Disagree. Jared Diamond talks about what it takes to be a sustainable society. It's possible, without changing human nature. People will take care of the environment and think of future generations, if they feel a sense of ownership. And not in the corporate sense.
If it's your lake, your land, your trees, and you expect your children to live off those resources (and only those resources), you will be a good steward. It's in your self-interest to do so.
It was the best thing going. It won't be, in a resource-constrained world.
This article, posted to a previous DrumBeat, illustrates clearly what's wrong with corporations.
That is the problem with corporations in a nutshell. If, say, it was a king, and not a CEO, he would not be thinking, "I know the spit is going to hit the fan, but hopefully I'll be retired by then." I'm not saying I want a king, but I am saying there are better models than corporations, if your goal is sustainability rather than profit.
I thought corporations existed as a legal framework for pooling capital, managing legal liability, accessing the advantages of scale and division of labor, and disconnecting the functions of management and ownership so capital can flow freely to better managers and/or better business models. And by and large (99% of the time) they do that pretty well. I rebut Moneyman's assertion that corporations are the only source of economic progress - those Roman roads got built, one way or another - but the corporate model has served us tolerably well for the past several decades.
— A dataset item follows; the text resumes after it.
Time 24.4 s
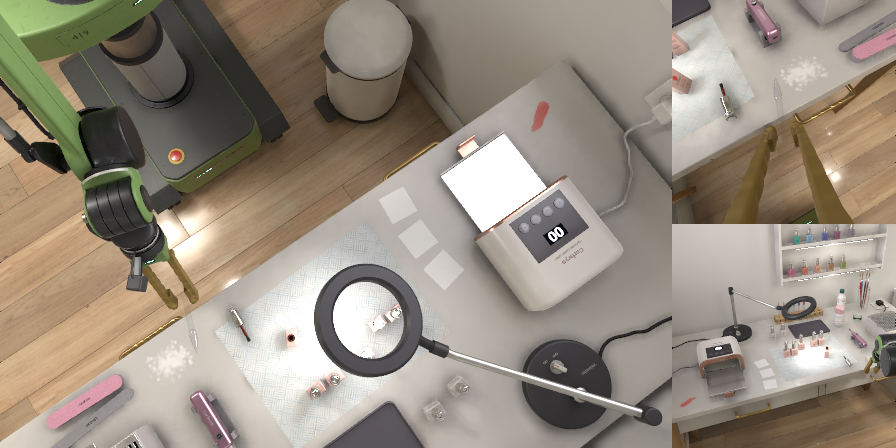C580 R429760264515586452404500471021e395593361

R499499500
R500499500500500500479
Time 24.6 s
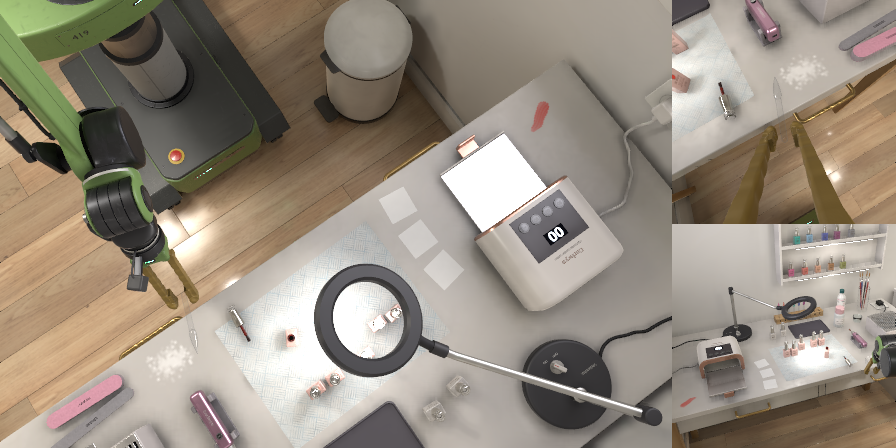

Third World Toilets? Cutely-worded nonsense. Get a sense of perspective, man. You can find problems in any country if you look hard enough, but several thousand Mexicans a year are risking their lives because they disagree with your assertion - and Mexico ain't Third World by a long stretch.
I think the "managing legal liability" part is the problem. Corporations allow people to avoid liability. Incorporate, and, in the words of Robert Kiyosaki, you "own nothing, but control everything."
Corporations, like capitalism, are very good at quickly exploiting plentiful natural resources. They aren't good at planning long-term. And, like capitalism, I suspect they will not be good tools in the post-carbon age. IMO, it's foolishness to think that the institutions that worked well for us on the upside of the resource curve will do so on the downside.
Leanan is right Corporations exist to avoid Liability, to maximize profits by fleecing the uninformed, to influence legislation through advantages of scale in order to better avoid liability and fleece the uninformed. The corporate model has served who? The corporations, the fleecers and scammers. Mexico is currently involved in a class war. A revolution against stolen elections, disrupting energy supplies to the maquiladoras(Corporations exploiting the working class forced to work for slave wages just to feed their families.) Yes I agree with you on one point. They ARE risking their lives, to expel the exploiters and bring about a better future for their children. If only the working class in the US could learn from their example.